Zip necklace 1951 ©Van Cleef & Arpels
Zip necklace 1951 ©Van Cleef & Arpels

Whenever you look in the window of an antique shop or vintage jewellery dealer’s, you always know which pieces are Van Cleef & Arpels. How would you describe this style?

I’ve always thought that, too. It’s a treasure we’ve inherited. It’s a style, but an open-ended one, a combination of many things, of inspirations like nature or dance, which are connected to values and dimensions such as movement, lightness and colour. At Van Cleef & Arpels we also have a particular way of producing the gouaches for our jewellery. Our rendering of the stones, of light and shadow, is very specific. Then there is a way of actually making each piece using techniques such as our Mystery Setting, a way of creating articulations, adding detail, combining colours. This style is the result of a set of codes. Asymmetry is another distinctive element at Van Cleef & Arpels: the desire to create harmony that isn’t geometric. A style can embrace different creations, different collections, different periods and different ways of being worn while maintaining coherence, and ensuring that every piece is recognisably ours.

These are difficult, incomprehensible, violent times. Van Cleef & Arpels stands for poetry and magic – values we need today more than ever. Beyond the house’s extraordinary expertise and the quality of its stones, do you think this is one of the reasons people buy your jewellery?

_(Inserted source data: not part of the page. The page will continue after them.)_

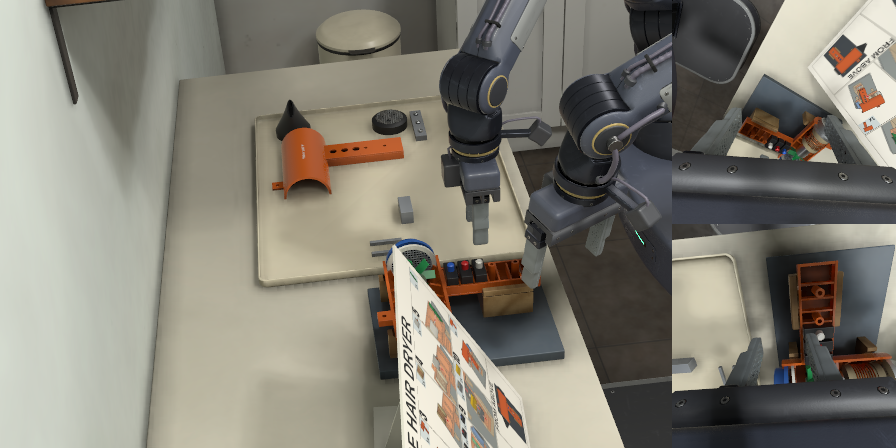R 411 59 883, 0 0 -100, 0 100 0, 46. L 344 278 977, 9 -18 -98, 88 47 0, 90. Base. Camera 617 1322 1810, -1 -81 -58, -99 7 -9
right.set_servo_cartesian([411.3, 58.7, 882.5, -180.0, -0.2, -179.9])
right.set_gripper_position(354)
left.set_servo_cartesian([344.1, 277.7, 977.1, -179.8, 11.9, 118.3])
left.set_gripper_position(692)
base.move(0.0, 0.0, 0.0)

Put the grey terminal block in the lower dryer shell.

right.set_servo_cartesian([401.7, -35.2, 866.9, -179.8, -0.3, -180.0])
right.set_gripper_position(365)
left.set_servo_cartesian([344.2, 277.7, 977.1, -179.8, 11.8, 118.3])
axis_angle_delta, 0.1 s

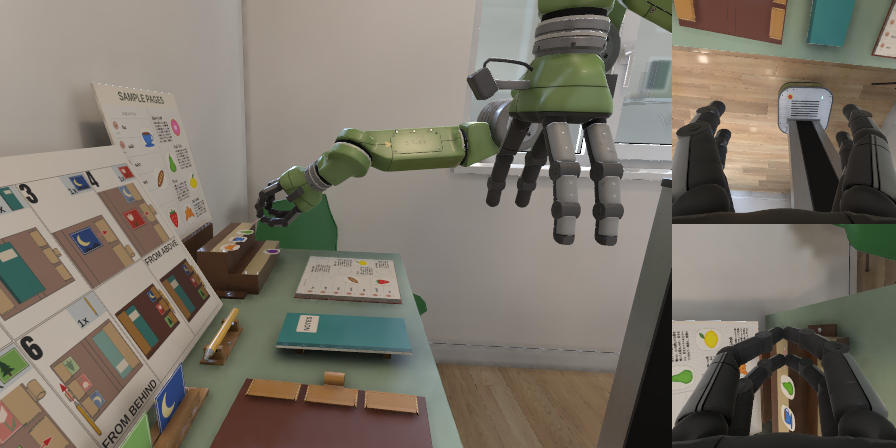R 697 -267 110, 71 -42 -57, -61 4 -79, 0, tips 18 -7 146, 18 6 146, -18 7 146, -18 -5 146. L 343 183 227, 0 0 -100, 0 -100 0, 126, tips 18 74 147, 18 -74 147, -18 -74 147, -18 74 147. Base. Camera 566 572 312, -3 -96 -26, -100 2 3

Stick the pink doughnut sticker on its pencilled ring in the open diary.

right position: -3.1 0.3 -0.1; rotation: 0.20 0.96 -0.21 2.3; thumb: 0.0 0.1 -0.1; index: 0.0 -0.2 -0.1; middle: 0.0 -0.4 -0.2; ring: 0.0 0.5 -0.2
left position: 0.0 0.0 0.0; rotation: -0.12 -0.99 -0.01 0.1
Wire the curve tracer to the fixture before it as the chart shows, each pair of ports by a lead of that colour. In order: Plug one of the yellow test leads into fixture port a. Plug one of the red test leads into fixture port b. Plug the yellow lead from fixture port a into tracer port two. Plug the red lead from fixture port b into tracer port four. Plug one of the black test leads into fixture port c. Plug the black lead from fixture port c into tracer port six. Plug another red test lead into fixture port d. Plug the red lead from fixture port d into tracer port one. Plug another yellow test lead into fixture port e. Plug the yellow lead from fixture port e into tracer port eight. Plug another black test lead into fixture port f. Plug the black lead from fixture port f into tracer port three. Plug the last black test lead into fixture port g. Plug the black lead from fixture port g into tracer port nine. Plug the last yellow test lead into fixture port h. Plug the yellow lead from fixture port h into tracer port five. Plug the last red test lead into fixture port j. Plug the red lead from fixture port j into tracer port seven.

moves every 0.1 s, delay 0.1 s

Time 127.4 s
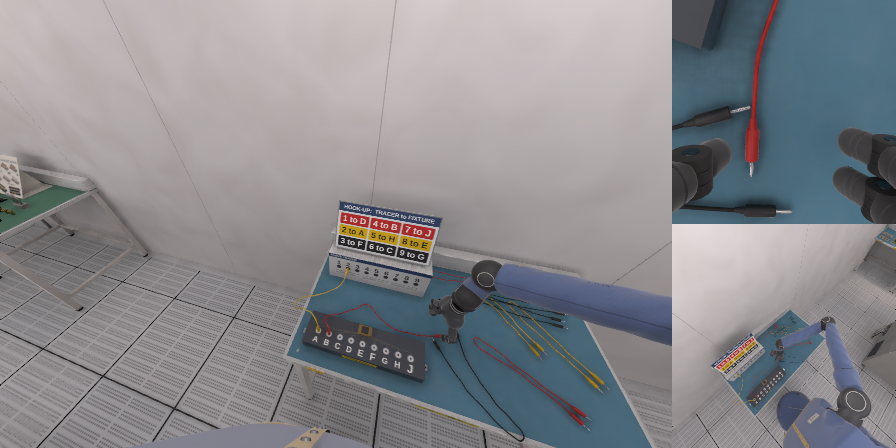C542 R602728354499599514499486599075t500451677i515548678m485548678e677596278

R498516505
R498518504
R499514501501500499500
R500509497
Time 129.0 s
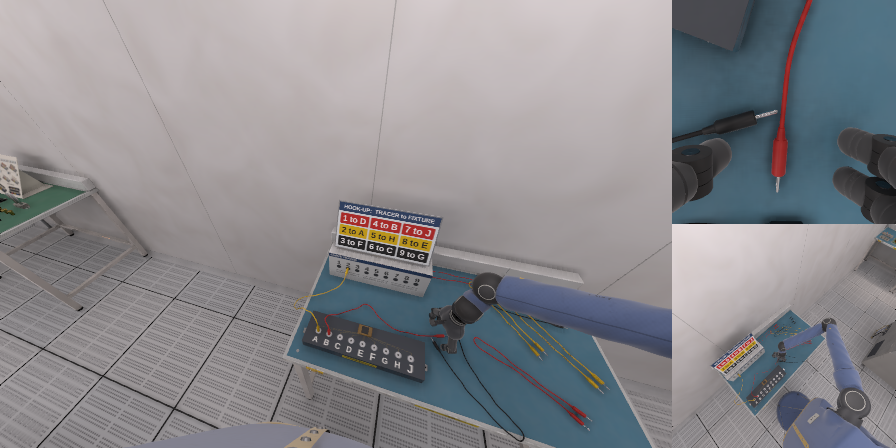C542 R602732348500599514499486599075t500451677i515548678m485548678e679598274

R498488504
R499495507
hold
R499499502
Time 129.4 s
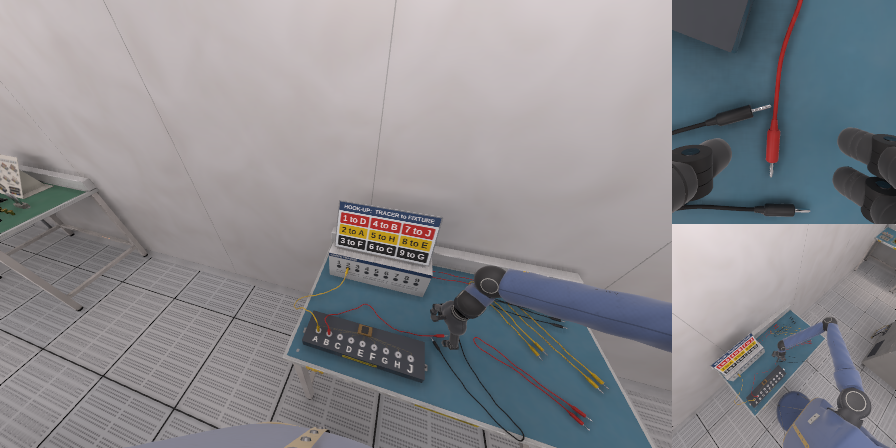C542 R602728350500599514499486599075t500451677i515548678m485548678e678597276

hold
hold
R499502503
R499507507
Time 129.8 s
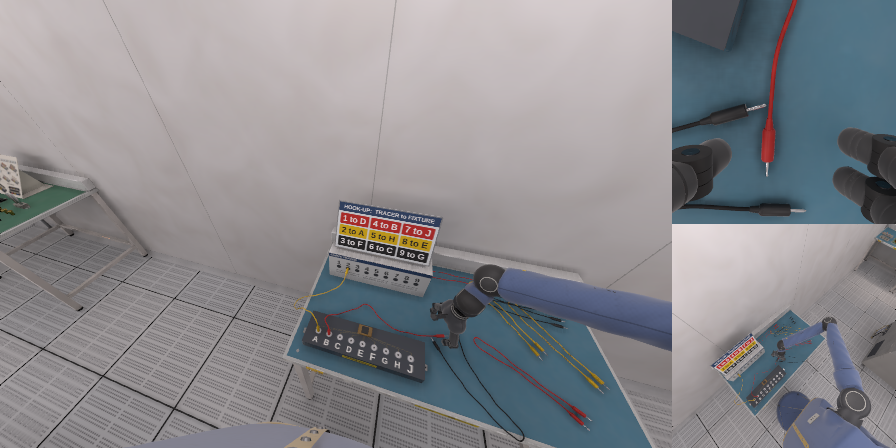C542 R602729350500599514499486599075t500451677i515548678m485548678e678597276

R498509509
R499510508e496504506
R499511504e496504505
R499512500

I think some people do identify with this aspect of the house. We don’t focus on performance, visibility at all cost, or making an impact, all of which constitute a certain form of aggression. We would rather do things that are more discreet and more lasting. We aim for continuity with an element of tenderness. Some of our designs may seem rather naïve, but they are intended to bring joy. These are important aspects of the house and always have been. We live in a world that seeks out disruption, revolution, the avant-garde and the new, whereas we are about continuity. Perhaps this seems out of step with the world today, but it’s who we are.